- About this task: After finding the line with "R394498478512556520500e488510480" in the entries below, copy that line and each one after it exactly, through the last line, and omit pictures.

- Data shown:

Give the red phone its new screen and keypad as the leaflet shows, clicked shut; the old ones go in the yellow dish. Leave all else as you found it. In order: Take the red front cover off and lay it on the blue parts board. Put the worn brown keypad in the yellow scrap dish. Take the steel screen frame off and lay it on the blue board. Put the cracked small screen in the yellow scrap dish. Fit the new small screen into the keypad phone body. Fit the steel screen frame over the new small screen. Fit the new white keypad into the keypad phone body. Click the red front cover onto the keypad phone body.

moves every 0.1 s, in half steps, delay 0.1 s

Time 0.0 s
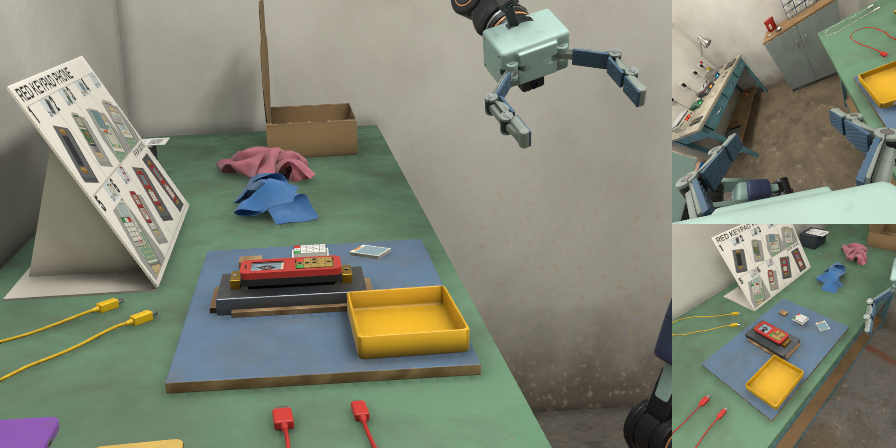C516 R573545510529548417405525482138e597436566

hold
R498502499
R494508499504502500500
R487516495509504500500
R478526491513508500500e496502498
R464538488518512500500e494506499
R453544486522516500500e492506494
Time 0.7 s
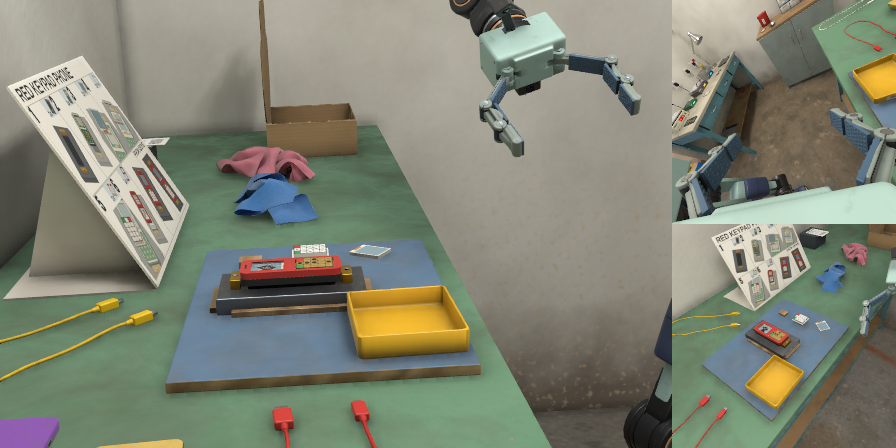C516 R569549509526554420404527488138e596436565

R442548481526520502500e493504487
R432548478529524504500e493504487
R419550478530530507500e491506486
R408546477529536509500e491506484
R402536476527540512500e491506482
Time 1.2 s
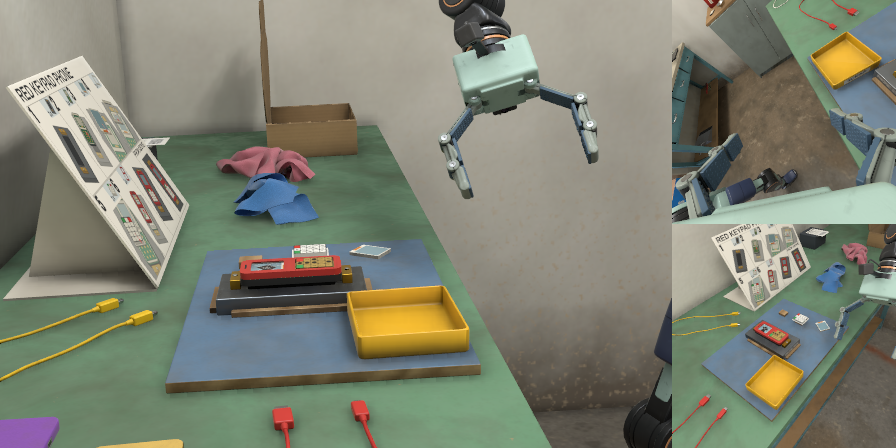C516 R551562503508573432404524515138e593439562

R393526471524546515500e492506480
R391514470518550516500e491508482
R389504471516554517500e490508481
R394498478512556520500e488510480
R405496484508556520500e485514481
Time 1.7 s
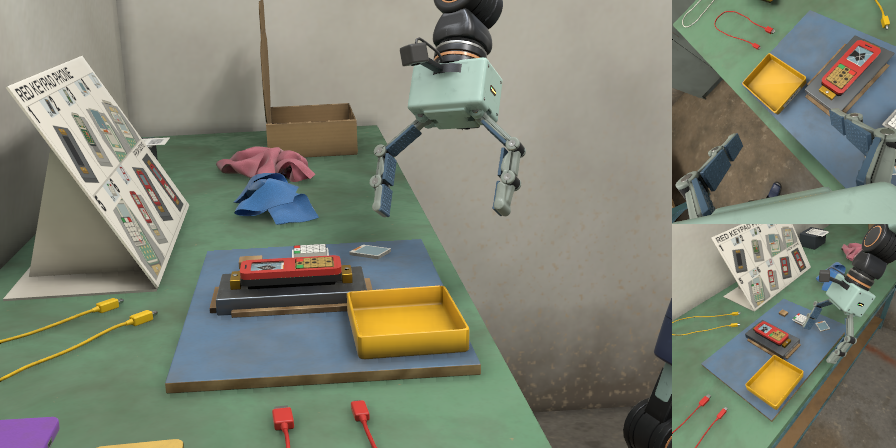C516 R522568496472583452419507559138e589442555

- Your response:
R394498478512556520500e488510480
R405496484508556520500e485514481
Time 1.7 s
C516 R522568496472583452419507559138e589442555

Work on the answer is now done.